The Samaritan woman said to him, “How is it that you, a Jew, ask for a drink from me, a woman of Samaria?” (For Jews have no dealings with Samaritans.) (John 4:9 ESV)

And, later, the disciples who return and witness this are shocked:

Just then his disciples came back. They marveled that he was talking with a woman (John 4:27 ESV)

Samaritans were considered secondary. Women were considered worth-less. And so, without question, a Samaritan woman was devalued. 

What’s all the more tragic is that this sexism and racism were playing out within religious communities. “Good godly people” were guilty of prejudice rooted in gender and race. And, for this woman, this racism and sexism became like debri blocking the flow of life-giving water.

But Jesus stood up against this divisiveness with the promise of a “flow of living water”:

13 Jesus said to her, “Everyone who drinks of this water will be thirsty again, 14 but whoever drinks of the water that I will give him will never be thirsty again. The water that I will give him will become in him a spring of water welling up to eternal life.” (John 4:13-14 ESV)

Crossing gender and racial barriers, Jesus promised to be a source of a never ending flow of life giving water that would quench her deepest thirst, a thirst ignored by the men of her life and dismissed by the majority race in her life. This water was for “whoever” desired it.

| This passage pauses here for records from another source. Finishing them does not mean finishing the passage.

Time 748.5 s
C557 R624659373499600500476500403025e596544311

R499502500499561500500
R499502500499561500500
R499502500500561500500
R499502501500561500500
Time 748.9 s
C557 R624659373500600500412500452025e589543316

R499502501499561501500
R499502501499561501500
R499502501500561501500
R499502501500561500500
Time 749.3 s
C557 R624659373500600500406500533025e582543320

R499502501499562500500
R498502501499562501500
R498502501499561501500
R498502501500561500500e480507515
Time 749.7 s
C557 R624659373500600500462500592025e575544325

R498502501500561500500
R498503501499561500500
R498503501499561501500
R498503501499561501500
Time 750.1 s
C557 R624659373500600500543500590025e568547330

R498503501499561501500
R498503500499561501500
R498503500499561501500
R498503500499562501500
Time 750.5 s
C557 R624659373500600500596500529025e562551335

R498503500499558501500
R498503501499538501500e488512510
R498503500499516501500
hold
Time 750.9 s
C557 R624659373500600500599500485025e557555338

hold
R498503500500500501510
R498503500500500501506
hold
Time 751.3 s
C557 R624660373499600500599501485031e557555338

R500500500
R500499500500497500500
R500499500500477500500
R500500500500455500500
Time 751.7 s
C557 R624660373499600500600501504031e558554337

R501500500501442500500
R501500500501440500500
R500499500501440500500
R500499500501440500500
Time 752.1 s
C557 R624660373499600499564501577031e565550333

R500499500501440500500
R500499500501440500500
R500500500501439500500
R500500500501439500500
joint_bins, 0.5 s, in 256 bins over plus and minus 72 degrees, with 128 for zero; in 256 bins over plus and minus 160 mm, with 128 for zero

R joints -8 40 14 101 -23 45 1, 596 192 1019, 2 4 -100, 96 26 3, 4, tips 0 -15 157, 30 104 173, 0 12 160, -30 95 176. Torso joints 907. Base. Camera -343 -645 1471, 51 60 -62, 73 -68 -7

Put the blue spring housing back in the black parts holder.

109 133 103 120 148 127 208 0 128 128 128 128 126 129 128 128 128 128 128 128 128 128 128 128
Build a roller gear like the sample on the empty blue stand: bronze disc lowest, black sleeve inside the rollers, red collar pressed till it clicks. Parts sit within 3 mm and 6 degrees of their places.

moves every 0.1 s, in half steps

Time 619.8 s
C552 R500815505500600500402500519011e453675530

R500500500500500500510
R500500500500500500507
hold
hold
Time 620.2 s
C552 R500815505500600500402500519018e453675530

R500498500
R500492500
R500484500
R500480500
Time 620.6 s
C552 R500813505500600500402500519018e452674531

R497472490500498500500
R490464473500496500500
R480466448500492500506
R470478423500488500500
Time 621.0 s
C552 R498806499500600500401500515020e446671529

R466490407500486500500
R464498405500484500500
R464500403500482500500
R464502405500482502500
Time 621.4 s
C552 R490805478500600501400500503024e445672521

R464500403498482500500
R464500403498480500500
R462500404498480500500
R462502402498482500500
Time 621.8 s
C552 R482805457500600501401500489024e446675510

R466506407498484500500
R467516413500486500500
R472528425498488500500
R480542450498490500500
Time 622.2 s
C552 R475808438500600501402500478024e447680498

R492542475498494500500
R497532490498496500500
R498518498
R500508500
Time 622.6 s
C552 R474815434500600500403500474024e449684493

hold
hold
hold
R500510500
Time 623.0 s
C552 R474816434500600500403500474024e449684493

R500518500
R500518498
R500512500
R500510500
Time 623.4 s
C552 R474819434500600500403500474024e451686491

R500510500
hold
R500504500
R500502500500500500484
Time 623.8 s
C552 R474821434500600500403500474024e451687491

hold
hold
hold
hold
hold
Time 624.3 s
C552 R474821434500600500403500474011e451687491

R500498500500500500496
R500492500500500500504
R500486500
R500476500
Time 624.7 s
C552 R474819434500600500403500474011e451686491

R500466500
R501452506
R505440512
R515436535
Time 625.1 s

Later, Jesus extended the same promise to all:

37 On the last day of the feast, the great day, Jesus stood up and cried out, “If anyone thirsts, let him come to me and drink. 38 Whoever believes in me, as the Scripture has said, ‘Out of his heart will flow rivers of living water.’” 39 Now this he said about the Spirit, whom those who believed in him were to receive, for as yet the Spirit had not been given, because Jesus was not yet glorified. (John 7:37-39 ESV)

The gift of the Spirit is the gift of the flow of never-ending life-giving water. The gift of the Spirit is the removal of all obstacles and the restoration of access to the stream of life flowing in the first Eden and the water of life flowing in the New Heavens/ New Earth. The gift of the flow of the Spirit is or “anyone” who “thirsts.” 

Gender, race, ethnicity, class, age and sexual preference are used today to block access to resources, even life-giving resources. The flow of life’s most critical supplies are often diverted in ways that favor those who are in power and those who possess privilege. But Jesus has come to redirect heaven’s waters to those so long-denied. This flow of living-water will be for all. 

May the Spirit find his way to all whom our society has lost. May his flow be restored to all whom our culture has denied. And may we, the church, create the kind of communities where this all-access flow is expressed and experienced.